Should you buy Peloton before it goes up?


Many investors find it difficult to avoid what is known as price pegging. People naturally want investments to at least return to equilibrium if prices fall after making a purchase. Of course, timing the bottom of a market or an individual stock is unlikely and it depends on luck if it does.

However, timing shouldn’t matter much to long-term investors. But this same psychology drives the desire to buy stocks that have fallen in price. And when a high-flying growth stock like Interactive Platoon (NASDAQ: PTON) is undergoing a price correction, it is worth taking a closer look at whether it is a good idea to take advantage of the opportunity.

Image source: Getty Images.

A perfect storm

The connected home fitness company has been one of the darlings of the 2020 stock market, with a stock return of over 400%. It was a top home game as sales skyrocketed. Total revenue doubled for its fiscal year 2020 (which ended June 30, 2020) compared to the previous fiscal year.

Growth continued in 2021, with sales increasing an additional 120% for the year ending June 30, 2021, compared to the previous 12-month period. But 2021 has now seen the opposite reaction to the stock. Shares are down 32% year-to-date and nearly 10% just in the last month.

Investors traded home stocks for those who would benefit the most from the reopening. Add to that bad publicity from the company that had to recall its treadmills due to a safety issue, as well as the recently announced price drop for its exercise bikes, and the perfect storm that resulted in last year’s stock gains appearing to have subsided.

Solve a good problem

One of Peloton’s biggest issues last year was one that most companies would envy. The growing demand for its products has resulted in long delivery times and delivery delays. Management quickly resolved the supply issues. In December 2020, he announced an agreement to purchase Precor, one of the world’s largest suppliers of commercial fitness equipment. This would provide additional production capacity.

As it worked to close the deal, in February 2021 the company said it would invest $ 100 million to cover expedited air and ocean freight that would allow orders to be delivered faster. By May 2021, the company completed the acquisition of Precor, announced plans to build its first plant in the United States, and said average wait times for its bikes had returned to pre-pandemic levels.

woman finishing training on Peloton bike.

Image source: Peloton Interactive.

The recurring revenue stream

One of the reasons the stock fell recently is the news that Peloton has reduced the price of its original bike by $ 400. But if what was seen as a product intended only for the rich are now more affordable, the lower revenues from equipment will eventually be replaced by recurring subscription revenues.

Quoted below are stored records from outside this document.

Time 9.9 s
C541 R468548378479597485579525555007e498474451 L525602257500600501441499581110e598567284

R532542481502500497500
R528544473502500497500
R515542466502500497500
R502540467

In the fiscal fourth quarter ended June 30, 2021, subscription revenue grew 132% year-over-year, compared to growth of just 35% for connected fitness equipment.

Over the full year, revenue from subscriptions represented 22% of total revenue. But it’s increasing: it accounted for 30% of total revenue in the fiscal fourth quarter. And the subscription revenue has a much higher gross profit margin than the revenue from connected fitness equipment.

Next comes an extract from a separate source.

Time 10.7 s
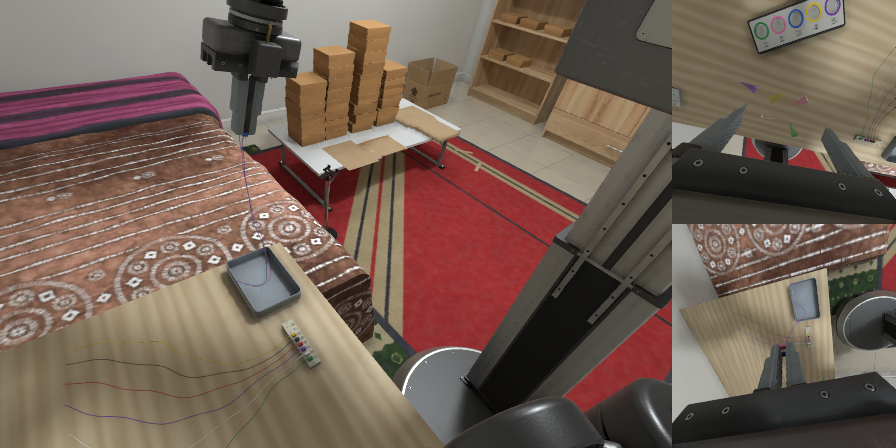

Management expects the faster growing recurring revenues to help increase the gross margin by 700 basis points for fiscal 2022 compared to the most recent quarter. And even taking into account the reduction in hardware prices, Peloton is urging investors to expect a 34% increase in total revenue for its 2022 fiscal year.

Pay for growth

It’s no surprise that a growth stock like Peloton is expensive based on its current business metrics. But using its revenue forecast for FY2022, the stock is trading at a price-to-sell ratio of less than 6. This is down from around 18 at the start of 2021. And given the popularity of the product and continued growth rates in sales, that’s not unreasonable.

But the company is not only growing in its core business, it is also expanding in commercial equipment thanks to the acquisition of Precor. And he just announced the launch of Peloton Apparel, a private label fitness clothing line.

Management’s strategy of increasing its customer base by lowering equipment prices makes sense. Once a customer purchases a bicycle or treadmill, the subscription service is hard to give up. And since subscription revenue offers higher margins, you can start to see a clear path to profitability for Peloton.

With the start of a new clothing and equipment business for retail locations, Peloton’s future looks bright. Now looks like a good opportunity to take advantage of the price drop and buy before the stock rises.

This article represents the opinion of the author, who may disagree with the “official” recommendation position of a premium Motley Fool consulting service. We are heterogeneous! Questioning an investment thesis – even one of our own – helps us all to think critically about investing and make decisions that help us become smarter, happier, and richer.